3 of the 5 participants took more than 40 seconds to find a particular song using Carplay. This was because most of the users used the Carplay interface to scroll through the list of songs — instead of using Siri — which was particularly time-consuming. This was again caused because participants were either using apps that were incompatible with Siri (such as Spotify) or just didn’t know how to initiate Voice Control.

4. Sometimes hardware can also be a barrier for users to complete tasks

Although this problem is not specific to Apple Carplay interface, it led to a lot of confusion among some of our participants. 2 of the 5 participants took more than 30 seconds to adjust the volume. This was because the users weren’t able to tell the difference between the two similar-looking adjusters as seen in the image above. It wasn’t clear which one of the two is a volume adjuster and which one is not. This was a clear problem with Volkswagen Jetta’s hardware.
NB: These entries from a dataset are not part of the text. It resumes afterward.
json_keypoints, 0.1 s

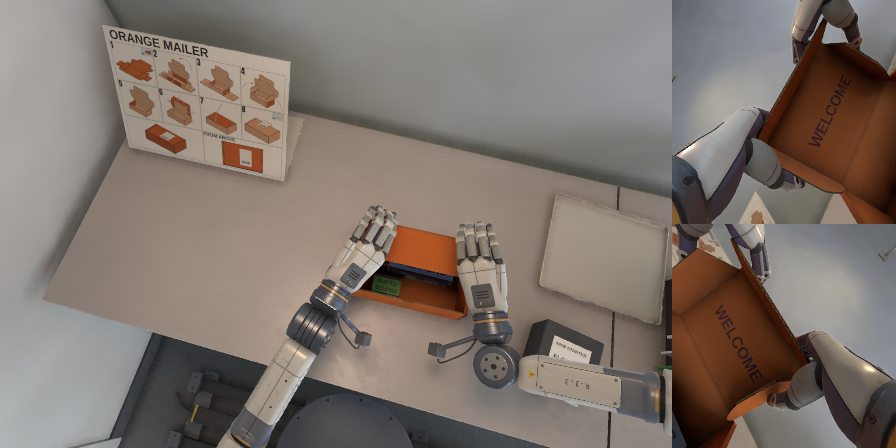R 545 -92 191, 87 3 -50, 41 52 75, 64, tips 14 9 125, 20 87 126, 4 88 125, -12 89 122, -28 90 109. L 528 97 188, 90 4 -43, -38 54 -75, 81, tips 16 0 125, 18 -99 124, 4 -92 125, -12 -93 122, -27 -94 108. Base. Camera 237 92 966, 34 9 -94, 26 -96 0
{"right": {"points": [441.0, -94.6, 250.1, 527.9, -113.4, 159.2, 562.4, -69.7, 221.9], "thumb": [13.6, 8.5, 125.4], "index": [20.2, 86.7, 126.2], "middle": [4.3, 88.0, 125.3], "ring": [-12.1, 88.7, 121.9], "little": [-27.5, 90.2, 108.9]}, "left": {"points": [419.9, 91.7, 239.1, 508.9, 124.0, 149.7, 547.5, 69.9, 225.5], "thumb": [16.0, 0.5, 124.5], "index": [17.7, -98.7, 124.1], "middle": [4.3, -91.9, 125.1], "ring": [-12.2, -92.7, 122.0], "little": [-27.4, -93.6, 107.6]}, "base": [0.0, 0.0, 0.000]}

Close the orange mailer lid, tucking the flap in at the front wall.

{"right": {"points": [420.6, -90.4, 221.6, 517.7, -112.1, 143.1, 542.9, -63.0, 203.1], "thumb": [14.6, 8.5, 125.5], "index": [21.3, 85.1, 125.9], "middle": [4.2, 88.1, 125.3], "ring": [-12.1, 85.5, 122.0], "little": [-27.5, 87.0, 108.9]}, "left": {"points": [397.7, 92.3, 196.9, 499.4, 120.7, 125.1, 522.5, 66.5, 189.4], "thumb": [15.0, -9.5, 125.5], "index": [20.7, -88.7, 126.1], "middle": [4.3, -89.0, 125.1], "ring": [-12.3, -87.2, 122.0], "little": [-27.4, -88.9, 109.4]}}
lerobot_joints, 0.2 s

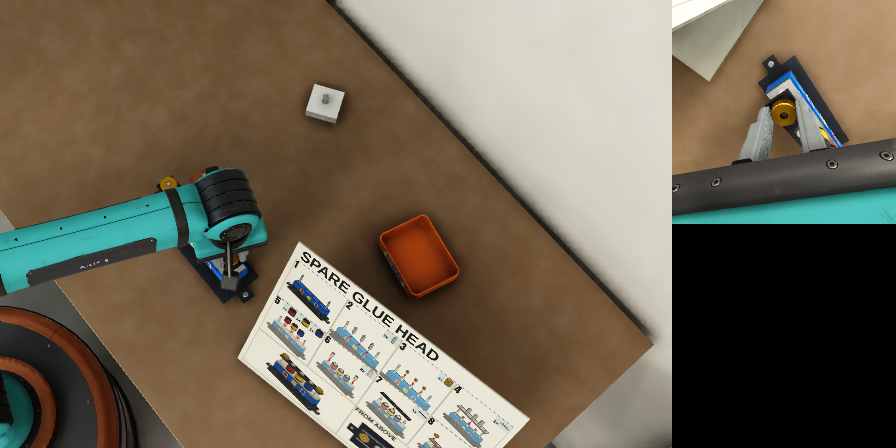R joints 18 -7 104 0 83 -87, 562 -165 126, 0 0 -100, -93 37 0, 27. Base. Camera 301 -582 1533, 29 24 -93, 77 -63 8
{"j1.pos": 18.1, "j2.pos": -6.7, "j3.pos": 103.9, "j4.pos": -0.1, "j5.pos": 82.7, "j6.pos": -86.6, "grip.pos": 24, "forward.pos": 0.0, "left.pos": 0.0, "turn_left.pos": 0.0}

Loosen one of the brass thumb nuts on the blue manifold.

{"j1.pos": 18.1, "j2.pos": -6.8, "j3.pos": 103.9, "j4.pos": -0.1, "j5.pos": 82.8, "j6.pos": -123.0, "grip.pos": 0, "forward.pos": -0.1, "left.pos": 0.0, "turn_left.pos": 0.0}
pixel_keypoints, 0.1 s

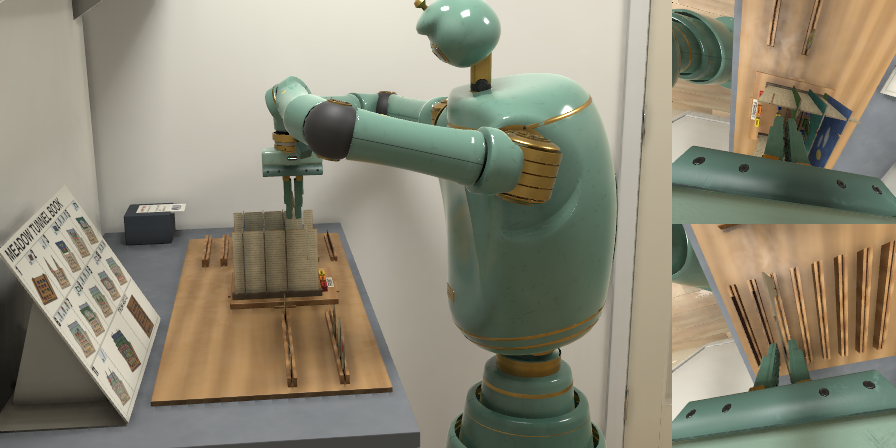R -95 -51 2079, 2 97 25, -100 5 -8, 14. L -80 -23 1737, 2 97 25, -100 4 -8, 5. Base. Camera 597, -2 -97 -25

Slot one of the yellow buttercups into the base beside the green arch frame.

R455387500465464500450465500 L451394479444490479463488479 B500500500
Provide guidelines about how to better design hardware to incorporate Carplay

  • The driving experience was simulated and we did not make the users drive the car due to safety concerns. In the future, we can make the participant actually drive the car while using Carplay — under controlled conditions — and get even more accurate and relevant insights.
  • Our tasks considered typical/ideal driving situations. Experiences may vary because of Road condition, Traffic, Weather, and Urgency. This problem can also be tackled in the future by making the participant drive the car on real roads without simulating the driving experience.
  • Our study only targeted young, college-educated populations who are adept at using technology and newer interfaces (20–30-year-olds). Future studies could focus on a much more diverse population such as aging adults and/or disabled people. This would help us make Carplay more accessible to a wider range of populations.